Lourens Visser

In deze rubriek lichten we de taalonderzoekers van CGTC-wetenschap uit. Deze taalonderzoekers stelden we in een eerdere rubriek aan u voor en in de tussentijd hebben zij allerlei interessante nieuwe bevindingen gedaan over de Groninger taal en cultuur. Hoe gaat het met hen? Deze week praten we met Lourens Visser.  

Door Sisi van Halsema

Promovendus Lourens Visser weet alles over bijwoorden van graad. Dat zijn woorden als nogal, enigszins en super. ‘Of het woord über, wat in mijn middelbareschooltijd veel gezegd werd, maar nu alweer bijna verdwenen is uit het Nederlands’, vertelt Lourens. Bijwoorden van graad kunnen een ander woord versterken of verzwakken. Het woord ‘goed’ kun je bijvoorbeeld versterken door te zeggen: hartstikke goed.
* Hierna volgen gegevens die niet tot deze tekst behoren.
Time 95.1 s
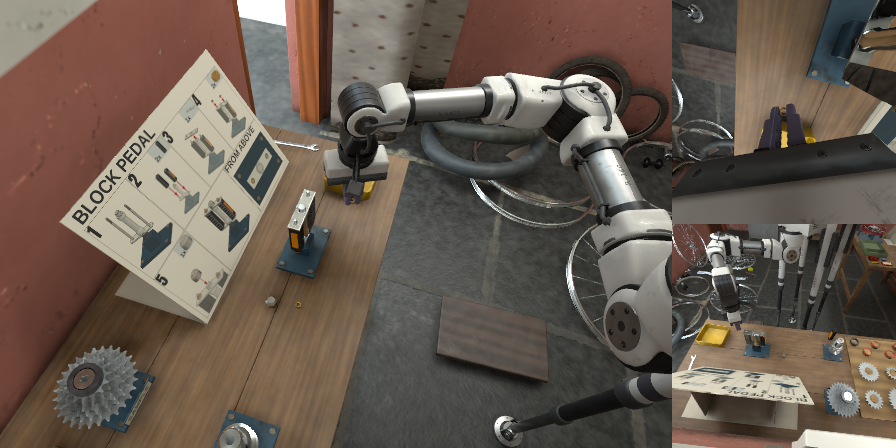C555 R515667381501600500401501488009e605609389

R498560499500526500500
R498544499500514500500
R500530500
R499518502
Lourens is promovendus aan de Rijksuniversiteit Groningen en onderzoekt de geschiedenis van deze bijwoorden van graad in West-Germaanse talen: het Nederlands, Engels, Duits, Fries en Nedersaksisch (waar het Gronings onder valt). Hij begon zijn promotieonderzoek in september 2020. Een groot deel van zijn onderzoek bestaat uit het bestuderen van eeuwenoude bronnen, die soms nauwelijks de tand des tijds doorstaan hebben en waar soms nog maar een deel van is overgebleven.

Middeleeuwen

Afgelopen september werd bijvoorbeeld een artikel van Lourens gepubliceerd over het historisch Nedersaksisch (ook wel Oudsaksisch). Deze taal werd in de Middeleeuwen gesproken, en de oudste bronnen ervan komen uit de negende eeuw. Lees je die bronnen nu, dan zul je er weinig van snappen. Maar het is wel de voorloper van het Nedersaksisch, en dus ook van het Gronings.

Liefde

‘Dat historische aspect is mijn eerste liefde in de taalwetenschap’, vertelt Lourens. ‘Op de middelbare school vroeg ik me al af: waarom is het Duits veranderd ten opzichte van het Nederlands? Of andersom?’ Inmiddels is hij bezig met zijn laatste jaar als promovendus en komt hij steeds dichter bij een antwoord op de vraag die hij zich toen al stelde.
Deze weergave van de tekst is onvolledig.